Divisiblity by 7 - Page 2

mfgoode · 2004-09-20, 16:40

Thank you Bob for your observation of 1001 being divisible by 7.11,and 13.
I am quite familiar with it.
Thank you Zeta Flux for your tips on short cut division by 3,7.,9,11, and 13.
I tried your short cut for division by 7. It does not tally with even 111111.
Kindly settle the issue one way or the other.
The set in question is 111112 repeated 6 times.
Does 7 divide it or not?
Mally

mfgoode · 2004-09-20, 16:55

I present below a very concise solution, minus the trimmings
As an example take a set say 111112 repeated 6 times. The no. so formed should be divisible by 7. Let the set be ‘a’
Therefore the no. is aaaaaa.
Now aaaaaa = a(10^5 +10^4 +10^3 +10^2 +10^1 +10^0 )
Therefore sum =a*(10^6 – 1) / (10 – 1 )----------------G.P.
Divide by 7 S =a * (10^6-1)/7* (9)
Here (10^6 -! ) = 0 mod 7----------------Fermat’s theorem
Also (10^6)- 1/9 is exactly divisible-------Polynomial theorem
Therefore S/7 =a*111111/7
Therefore as 111111 is always divisible by 7 and hence a*111111/7 is exactly divisible regardless of what value or order ‘a’ is.
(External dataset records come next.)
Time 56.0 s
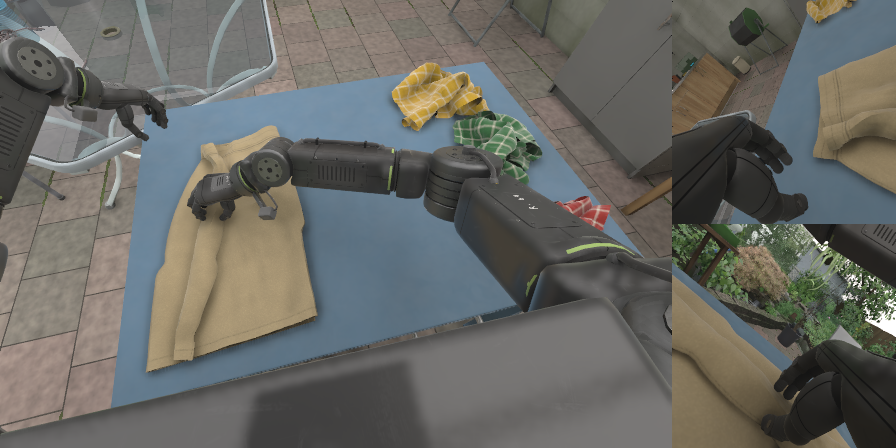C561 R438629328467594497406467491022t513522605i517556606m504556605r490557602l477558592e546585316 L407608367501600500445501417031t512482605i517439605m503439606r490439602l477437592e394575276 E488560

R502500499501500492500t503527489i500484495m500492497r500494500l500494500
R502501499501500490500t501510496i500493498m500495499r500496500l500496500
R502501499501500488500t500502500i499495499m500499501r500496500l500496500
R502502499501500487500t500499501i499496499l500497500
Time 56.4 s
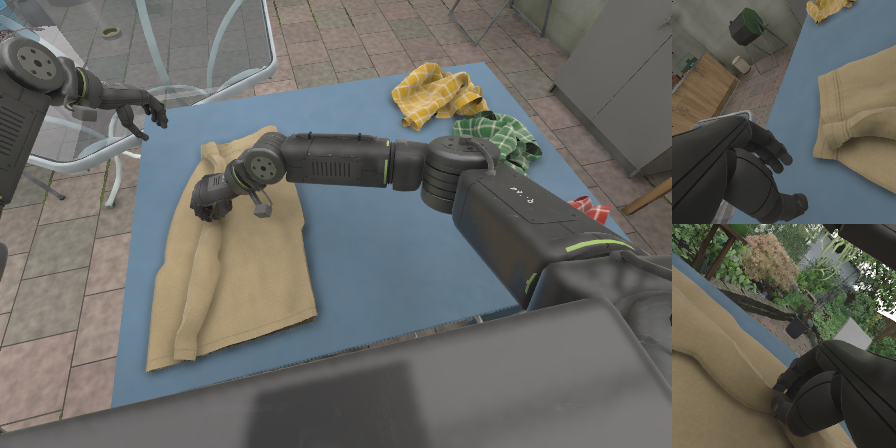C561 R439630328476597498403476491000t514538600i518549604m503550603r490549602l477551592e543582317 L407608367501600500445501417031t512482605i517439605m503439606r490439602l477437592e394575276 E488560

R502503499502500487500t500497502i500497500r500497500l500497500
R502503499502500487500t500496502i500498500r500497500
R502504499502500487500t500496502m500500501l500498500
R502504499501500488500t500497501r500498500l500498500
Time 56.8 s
Hence aaaaaa is divisible by 7
Q.E.D
Mally :coffee

rogue · 2004-09-20, 17:19

For a list of divisibility rules for primes <= 53, check out http://mathforum.org/dr.math/faq/faq.divisibleto50.html

axn · 2004-09-20, 17:22

Quote:

Originally Posted by mfgoode

Now aaaaaa = a(10^5 +10^4 +10^3 +10^2 +10^1 +10^0 )

Only if 'a' is a single digit.

If a is two digits, then aaaaaa = a(100^5 +100^4 +100^3 +100^2 +100^1 +100^0 )

If a is 6 digits, aaaaaa = a(10^6^5 +10^6^4 +...)

biwema · 2004-09-21, 06:39

Quote:

Originally Posted by mfgoode

Kindly settle the issue one way or the other.
The set in question is 111112 repeated 6 times.
Does 7 divide it or not?

In this example it makes no sense to proove that 111112 repeatet 6 times is divisible by 7.
Just enter it into a calculaor and the result will be:

111112111112111112111112111112111112 / 7

15873158730301587444444587301730158 remainder 6.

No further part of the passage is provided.